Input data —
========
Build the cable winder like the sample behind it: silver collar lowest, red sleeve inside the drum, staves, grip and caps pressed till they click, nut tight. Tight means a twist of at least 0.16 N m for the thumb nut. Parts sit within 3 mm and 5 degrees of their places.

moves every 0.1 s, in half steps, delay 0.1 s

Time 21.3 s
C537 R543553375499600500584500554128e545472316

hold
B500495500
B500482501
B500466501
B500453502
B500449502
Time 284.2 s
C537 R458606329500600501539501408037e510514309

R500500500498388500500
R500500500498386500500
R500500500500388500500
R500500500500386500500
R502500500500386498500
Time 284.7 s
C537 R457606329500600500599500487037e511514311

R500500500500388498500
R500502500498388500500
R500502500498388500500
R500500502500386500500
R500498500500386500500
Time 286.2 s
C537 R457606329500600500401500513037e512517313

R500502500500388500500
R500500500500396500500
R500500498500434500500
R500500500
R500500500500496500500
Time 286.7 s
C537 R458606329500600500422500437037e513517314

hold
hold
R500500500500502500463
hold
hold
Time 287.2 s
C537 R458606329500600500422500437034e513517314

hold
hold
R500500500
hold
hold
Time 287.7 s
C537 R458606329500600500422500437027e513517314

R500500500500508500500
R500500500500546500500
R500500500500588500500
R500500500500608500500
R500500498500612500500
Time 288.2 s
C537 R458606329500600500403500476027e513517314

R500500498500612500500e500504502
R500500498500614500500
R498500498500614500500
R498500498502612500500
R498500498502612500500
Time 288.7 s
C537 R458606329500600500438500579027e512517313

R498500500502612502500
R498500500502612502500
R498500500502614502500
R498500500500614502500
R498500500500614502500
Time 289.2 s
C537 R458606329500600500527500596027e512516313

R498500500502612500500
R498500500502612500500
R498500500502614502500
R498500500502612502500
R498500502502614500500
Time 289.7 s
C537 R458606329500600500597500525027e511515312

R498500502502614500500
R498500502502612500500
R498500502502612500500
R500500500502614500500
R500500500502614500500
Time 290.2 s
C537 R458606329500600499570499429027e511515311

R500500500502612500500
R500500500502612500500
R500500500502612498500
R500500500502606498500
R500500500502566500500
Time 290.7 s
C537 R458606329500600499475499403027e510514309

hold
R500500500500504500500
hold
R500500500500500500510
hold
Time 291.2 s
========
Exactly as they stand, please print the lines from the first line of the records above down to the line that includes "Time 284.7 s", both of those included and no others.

Build the cable winder like the sample behind it: silver collar lowest, red sleeve inside the drum, staves, grip and caps pressed till they click, nut tight. Tight means a twist of at least 0.16 N m for the thumb nut. Parts sit within 3 mm and 5 degrees of their places.

moves every 0.1 s, in half steps, delay 0.1 s

Time 21.3 s
C537 R543553375499600500584500554128e545472316

hold
B500495500
B500482501
B500466501
B500453502
B500449502
Time 284.2 s
C537 R458606329500600501539501408037e510514309

R500500500498388500500
R500500500498386500500
R500500500500388500500
R500500500500386500500
R502500500500386498500
Time 284.7 s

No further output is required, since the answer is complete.